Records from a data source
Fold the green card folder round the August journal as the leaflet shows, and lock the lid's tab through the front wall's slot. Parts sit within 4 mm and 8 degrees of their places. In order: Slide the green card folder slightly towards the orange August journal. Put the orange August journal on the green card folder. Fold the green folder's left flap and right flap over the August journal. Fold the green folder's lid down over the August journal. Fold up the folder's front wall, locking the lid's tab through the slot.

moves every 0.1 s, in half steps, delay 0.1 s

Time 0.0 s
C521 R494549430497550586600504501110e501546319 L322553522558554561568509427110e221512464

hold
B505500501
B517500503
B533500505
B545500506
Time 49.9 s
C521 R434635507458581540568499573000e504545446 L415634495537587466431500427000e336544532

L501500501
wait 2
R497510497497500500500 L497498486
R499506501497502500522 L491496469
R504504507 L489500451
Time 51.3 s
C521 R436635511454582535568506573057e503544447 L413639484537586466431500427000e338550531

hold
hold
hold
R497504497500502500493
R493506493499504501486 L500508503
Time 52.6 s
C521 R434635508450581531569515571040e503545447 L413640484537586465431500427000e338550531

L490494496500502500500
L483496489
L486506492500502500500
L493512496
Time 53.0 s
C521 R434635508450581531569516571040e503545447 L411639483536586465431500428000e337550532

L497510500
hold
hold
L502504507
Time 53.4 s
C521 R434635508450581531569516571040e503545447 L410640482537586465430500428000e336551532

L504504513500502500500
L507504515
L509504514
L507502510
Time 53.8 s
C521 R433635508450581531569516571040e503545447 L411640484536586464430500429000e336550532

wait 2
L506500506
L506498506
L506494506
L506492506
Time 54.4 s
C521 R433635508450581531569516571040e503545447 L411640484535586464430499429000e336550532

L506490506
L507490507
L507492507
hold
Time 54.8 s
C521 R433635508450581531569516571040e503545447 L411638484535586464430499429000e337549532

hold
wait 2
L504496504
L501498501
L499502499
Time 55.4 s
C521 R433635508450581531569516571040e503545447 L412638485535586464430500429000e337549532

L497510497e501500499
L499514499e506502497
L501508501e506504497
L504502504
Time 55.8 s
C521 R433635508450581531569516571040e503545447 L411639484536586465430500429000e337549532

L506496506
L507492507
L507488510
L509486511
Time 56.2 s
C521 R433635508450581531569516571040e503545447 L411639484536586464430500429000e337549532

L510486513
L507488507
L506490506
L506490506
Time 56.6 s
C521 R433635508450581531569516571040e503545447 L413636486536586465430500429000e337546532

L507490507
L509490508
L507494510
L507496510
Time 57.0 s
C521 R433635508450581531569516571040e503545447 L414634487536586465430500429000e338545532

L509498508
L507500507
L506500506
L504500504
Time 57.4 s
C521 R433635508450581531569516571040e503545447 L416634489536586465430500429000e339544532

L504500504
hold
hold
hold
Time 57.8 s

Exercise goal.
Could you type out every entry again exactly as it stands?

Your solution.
Fold the green card folder round the August journal as the leaflet shows, and lock the lid's tab through the front wall's slot. Parts sit within 4 mm and 8 degrees of their places. In order: Slide the green card folder slightly towards the orange August journal. Put the orange August journal on the green card folder. Fold the green folder's left flap and right flap over the August journal. Fold the green folder's lid down over the August journal. Fold up the folder's front wall, locking the lid's tab through the slot.

moves every 0.1 s, in half steps, delay 0.1 s

Time 0.0 s
C521 R494549430497550586600504501110e501546319 L322553522558554561568509427110e221512464

hold
B505500501
B517500503
B533500505
B545500506
Time 49.9 s
C521 R434635507458581540568499573000e504545446 L415634495537587466431500427000e336544532

L501500501
wait 2
R497510497497500500500 L497498486
R499506501497502500522 L491496469
R504504507 L489500451
Time 51.3 s
C521 R436635511454582535568506573057e503544447 L413639484537586466431500427000e338550531

hold
hold
hold
R497504497500502500493
R493506493499504501486 L500508503
Time 52.6 s
C521 R434635508450581531569515571040e503545447 L413640484537586465431500427000e338550531

L490494496500502500500
L483496489
L486506492500502500500
L493512496
Time 53.0 s
C521 R434635508450581531569516571040e503545447 L411639483536586465431500428000e337550532

L497510500
hold
hold
L502504507
Time 53.4 s
C521 R434635508450581531569516571040e503545447 L410640482537586465430500428000e336551532

L504504513500502500500
L507504515
L509504514
L507502510
Time 53.8 s
C521 R433635508450581531569516571040e503545447 L411640484536586464430500429000e336550532

wait 2
L506500506
L506498506
L506494506
L506492506
Time 54.4 s
C521 R433635508450581531569516571040e503545447 L411640484535586464430499429000e336550532

L506490506
L507490507
L507492507
hold
Time 54.8 s
C521 R433635508450581531569516571040e503545447 L411638484535586464430499429000e337549532

hold
wait 2
L504496504
L501498501
L499502499
Time 55.4 s
C521 R433635508450581531569516571040e503545447 L412638485535586464430500429000e337549532

L497510497e501500499
L499514499e506502497
L501508501e506504497
L504502504
Time 55.8 s
C521 R433635508450581531569516571040e503545447 L411639484536586465430500429000e337549532

L506496506
L507492507
L507488510
L509486511
Time 56.2 s
C521 R433635508450581531569516571040e503545447 L411639484536586464430500429000e337549532

L510486513
L507488507
L506490506
L506490506
Time 56.6 s
C521 R433635508450581531569516571040e503545447 L413636486536586465430500429000e337546532

L507490507
L509490508
L507494510
L507496510
Time 57.0 s
C521 R433635508450581531569516571040e503545447 L414634487536586465430500429000e338545532

L509498508
L507500507
L506500506
L504500504
Time 57.4 s
C521 R433635508450581531569516571040e503545447 L416634489536586465430500429000e339544532

L504500504
hold
hold
hold
Time 57.8 s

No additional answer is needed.